Abstract

Most of the physiological effects of Ag II are mediated by the angiotensin II type 1 receptor. Polymorphisms of the AT1R gene can affect the function of this receptor and subsequent atherogenic activity. In this study we investigated the correlation between AT1R A1166C polymorphism and coronary artery calcification (CAC), a marker of the coronary artery burden. Fifty CAD patients and fifty healthy individuals fulfilled the inclusion and exclusion criteria entered this study. CAC was determined in the left main coronary artery (LMCA), left coronary artery (LCA), right coronary artery (RCA) and CX by CT-angiography and a blood sample was taken at this time.

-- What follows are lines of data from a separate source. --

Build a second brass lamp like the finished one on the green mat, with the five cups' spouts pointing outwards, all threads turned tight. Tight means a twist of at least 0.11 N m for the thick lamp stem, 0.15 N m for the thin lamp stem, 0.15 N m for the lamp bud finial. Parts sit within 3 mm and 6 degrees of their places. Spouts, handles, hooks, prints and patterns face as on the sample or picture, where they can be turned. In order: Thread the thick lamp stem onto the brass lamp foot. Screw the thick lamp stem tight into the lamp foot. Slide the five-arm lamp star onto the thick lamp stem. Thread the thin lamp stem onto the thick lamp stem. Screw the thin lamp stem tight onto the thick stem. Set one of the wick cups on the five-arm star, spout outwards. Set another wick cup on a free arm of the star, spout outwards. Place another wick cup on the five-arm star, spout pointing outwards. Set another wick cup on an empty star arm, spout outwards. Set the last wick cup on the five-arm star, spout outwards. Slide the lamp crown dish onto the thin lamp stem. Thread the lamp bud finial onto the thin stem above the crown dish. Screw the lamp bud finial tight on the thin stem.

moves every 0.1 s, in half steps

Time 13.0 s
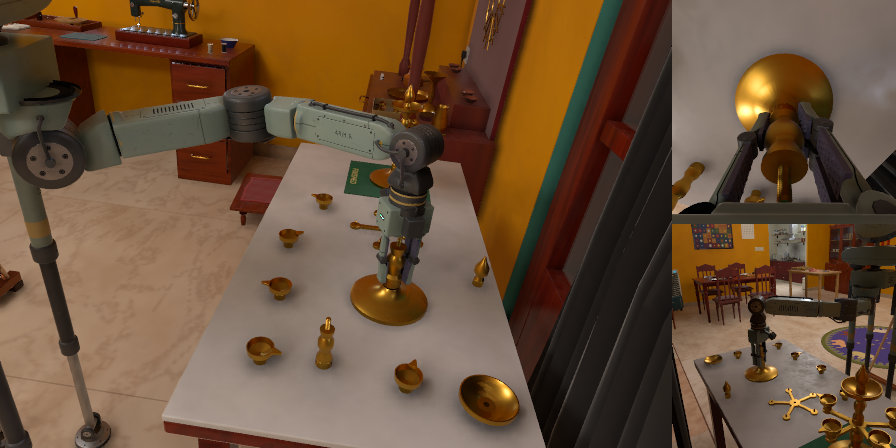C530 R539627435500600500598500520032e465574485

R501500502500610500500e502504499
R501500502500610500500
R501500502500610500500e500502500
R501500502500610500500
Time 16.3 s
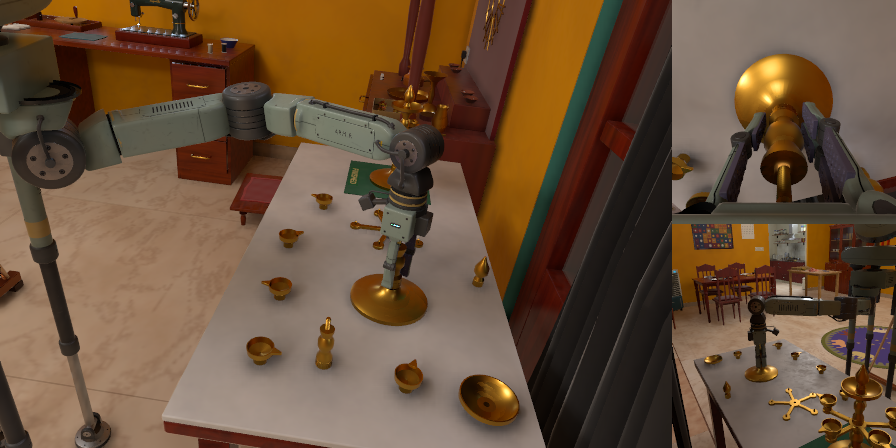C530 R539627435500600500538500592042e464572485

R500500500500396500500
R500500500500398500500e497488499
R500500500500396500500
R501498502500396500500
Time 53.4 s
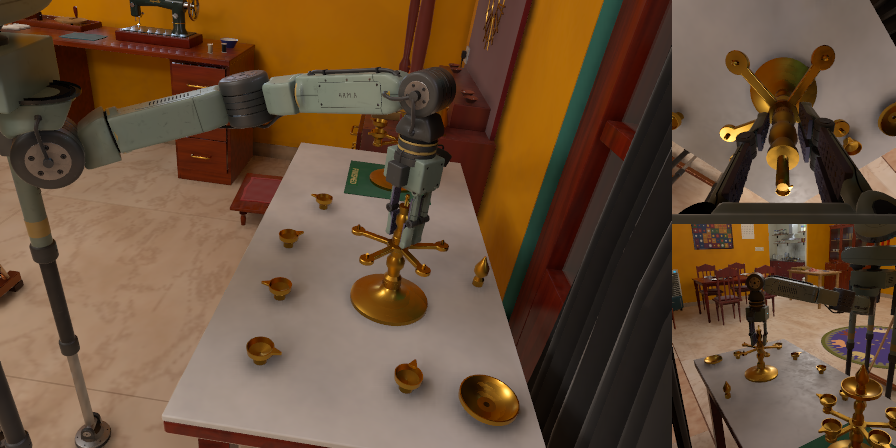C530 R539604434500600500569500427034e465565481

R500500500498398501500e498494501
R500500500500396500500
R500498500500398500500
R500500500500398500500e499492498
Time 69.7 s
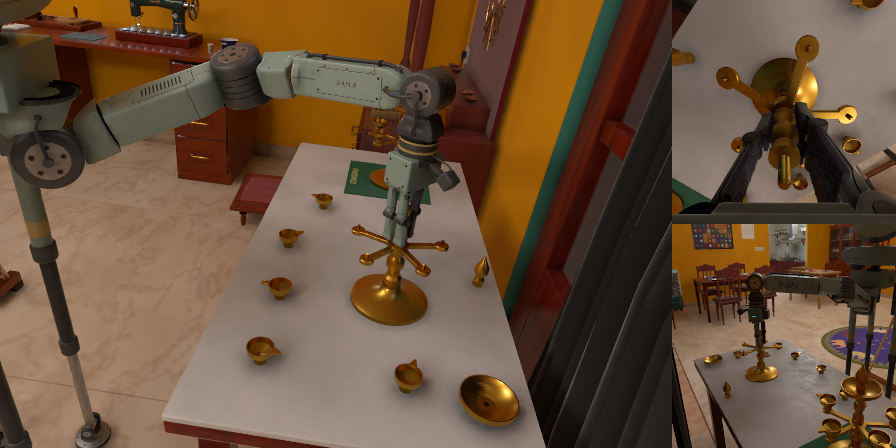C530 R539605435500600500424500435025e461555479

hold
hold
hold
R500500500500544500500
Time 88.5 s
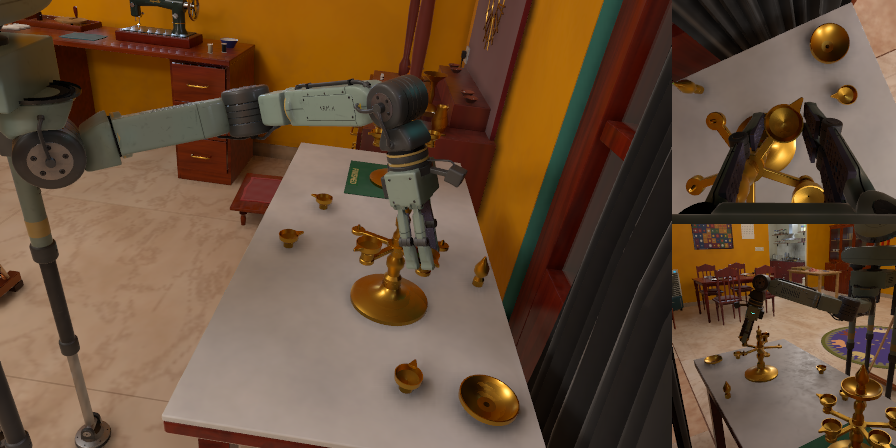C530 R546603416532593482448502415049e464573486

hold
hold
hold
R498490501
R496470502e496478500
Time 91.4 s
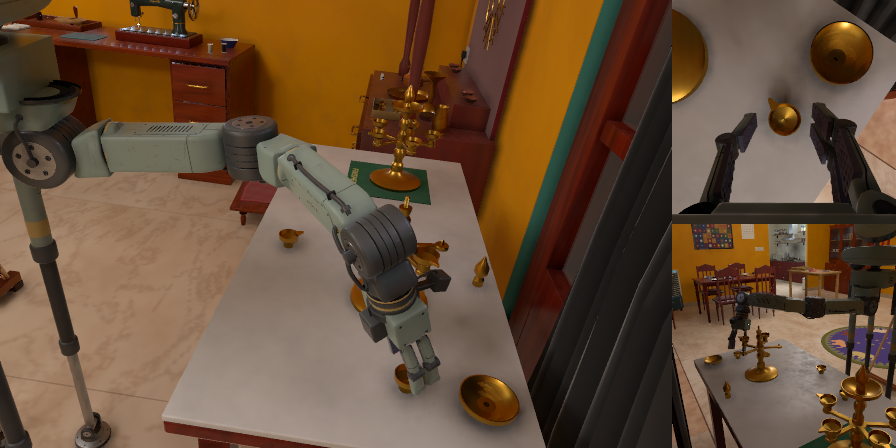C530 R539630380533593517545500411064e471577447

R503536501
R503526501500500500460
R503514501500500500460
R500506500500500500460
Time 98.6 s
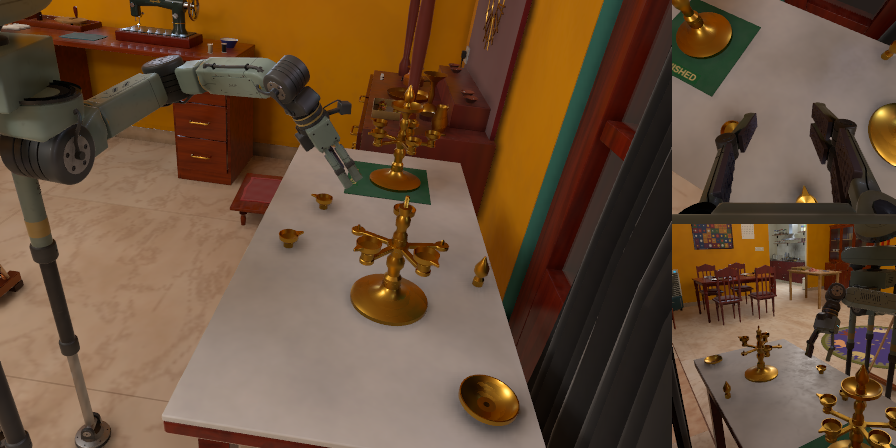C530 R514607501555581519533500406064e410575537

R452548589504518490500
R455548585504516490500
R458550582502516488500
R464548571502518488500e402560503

DNA extracted from whole blood leukocytes was analyzed by the polymerase chain reaction - restriction fragment-length polymorphism (PCR-RFLP) assay. There were no significant differences in genotype and allele frequencies between the CAD and control groups. The mean calcium score was compared in genotypes and alleles and no significant difference was seen. In addition, the frequency of genotypes and alleles was not significantly different in the calcium score groups (low<100, medium= 100-400, high >400). An analysis was performed separately in males and females and no significant correlation was found. According to our results, no association was found between AT1R1166C polymorphism and the incidence of CAD and CAC score in our study population.